Verdun, 1924


#1

Verdun. 1924 battlefield guided tour ticket and some photos. Is any of this still standing?












#2

I can not say for Verdun city (or better I do not remember) but Ft. Douaumont and the Bajonet Trench were still the same in 2008 - just a little more vegetation. The countryside is still full of shell craters - just as in 1918. Just the fields which are in agricultural use are “flat”.


#3

The buildings along the river are still there at Verdun. Repaired of course but the same style. Most are now restaurants with tables and chairs outside and fancy prices.
I sat there at one of those tables and watched the fireworks on Bastille Day (14th July) 1994 with my (late) father and our friend Jim Taylor from Nebraska, who died last year.
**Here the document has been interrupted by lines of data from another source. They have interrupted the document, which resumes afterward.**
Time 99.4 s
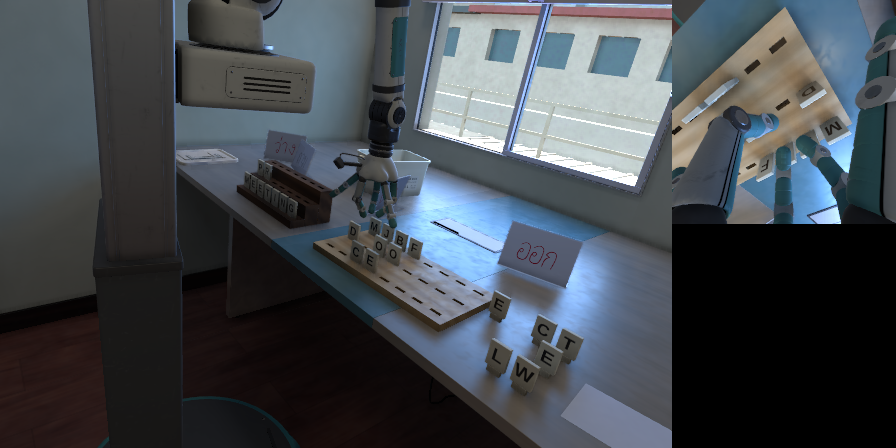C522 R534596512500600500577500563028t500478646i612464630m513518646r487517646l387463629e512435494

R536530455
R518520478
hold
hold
The whole of the battlefield is a National Park and everything is preserved, ruined villages, forts, the lot. The only thing that is different is that the whole area is covered in pine trees that were planted deliberatly in the years after the war to stop the soil erroding. So the whole place is now thick forest.

The Verdun battlefield borders the Argonne where US troops were in action in 1918. The photos you have which were taken in 1924 were almost certainly from a family visit to the grave of a relative.


#4

I can imagine that back in 1924 the term “watch your step” must have been a very relevant and legitimate sort of thing for the tour guide to say to the tourists while touring the battlefield.


#5

Just finished watching an American movie called [u]THE BIG RED ONE[u], a story about the 1st Division, US Army and how it fought in France during both World Wars. These old photos from between those two tragic wars makes one think a bit. I had fruit, cheese and dried sausages for lunch, in memory of those who went before and endured so much.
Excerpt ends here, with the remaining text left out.